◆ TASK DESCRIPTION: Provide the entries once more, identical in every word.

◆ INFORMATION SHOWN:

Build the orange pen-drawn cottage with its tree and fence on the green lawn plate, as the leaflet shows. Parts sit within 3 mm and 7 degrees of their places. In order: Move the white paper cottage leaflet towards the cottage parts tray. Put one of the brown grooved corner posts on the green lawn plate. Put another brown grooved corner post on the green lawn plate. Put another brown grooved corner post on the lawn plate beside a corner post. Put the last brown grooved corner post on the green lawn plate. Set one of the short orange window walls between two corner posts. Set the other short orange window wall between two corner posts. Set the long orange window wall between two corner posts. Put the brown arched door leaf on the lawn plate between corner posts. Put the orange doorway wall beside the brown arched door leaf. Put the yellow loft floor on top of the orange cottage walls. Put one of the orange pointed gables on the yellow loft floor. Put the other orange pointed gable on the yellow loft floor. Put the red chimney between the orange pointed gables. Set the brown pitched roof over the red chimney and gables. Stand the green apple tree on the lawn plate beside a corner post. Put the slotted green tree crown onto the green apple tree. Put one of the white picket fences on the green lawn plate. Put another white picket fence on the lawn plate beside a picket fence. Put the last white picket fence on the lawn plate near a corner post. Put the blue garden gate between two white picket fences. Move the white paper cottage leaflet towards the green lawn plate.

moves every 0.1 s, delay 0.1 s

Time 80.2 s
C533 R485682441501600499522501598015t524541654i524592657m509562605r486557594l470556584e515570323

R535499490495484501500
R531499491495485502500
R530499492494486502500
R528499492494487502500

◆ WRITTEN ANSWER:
Build the orange pen-drawn cottage with its tree and fence on the green lawn plate, as the leaflet shows. Parts sit within 3 mm and 7 degrees of their places. In order: Move the white paper cottage leaflet towards the cottage parts tray. Put one of the brown grooved corner posts on the green lawn plate. Put another brown grooved corner post on the green lawn plate. Put another brown grooved corner post on the lawn plate beside a corner post. Put the last brown grooved corner post on the green lawn plate. Set one of the short orange window walls between two corner posts. Set the other short orange window wall between two corner posts. Set the long orange window wall between two corner posts. Put the brown arched door leaf on the lawn plate between corner posts. Put the orange doorway wall beside the brown arched door leaf. Put the yellow loft floor on top of the orange cottage walls. Put one of the orange pointed gables on the yellow loft floor. Put the other orange pointed gable on the yellow loft floor. Put the red chimney between the orange pointed gables. Set the brown pitched roof over the red chimney and gables. Stand the green apple tree on the lawn plate beside a corner post. Put the slotted green tree crown onto the green apple tree. Put one of the white picket fences on the green lawn plate. Put another white picket fence on the lawn plate beside a picket fence. Put the last white picket fence on the lawn plate near a corner post. Put the blue garden gate between two white picket fences. Move the white paper cottage leaflet towards the green lawn plate.

moves every 0.1 s, delay 0.1 s

Time 80.2 s
C533 R485682441501600499522501598015t524541654i524592657m509562605r486557594l470556584e515570323

R535499490495484501500
R531499491495485502500
R530499492494486502500
R528499492494487502500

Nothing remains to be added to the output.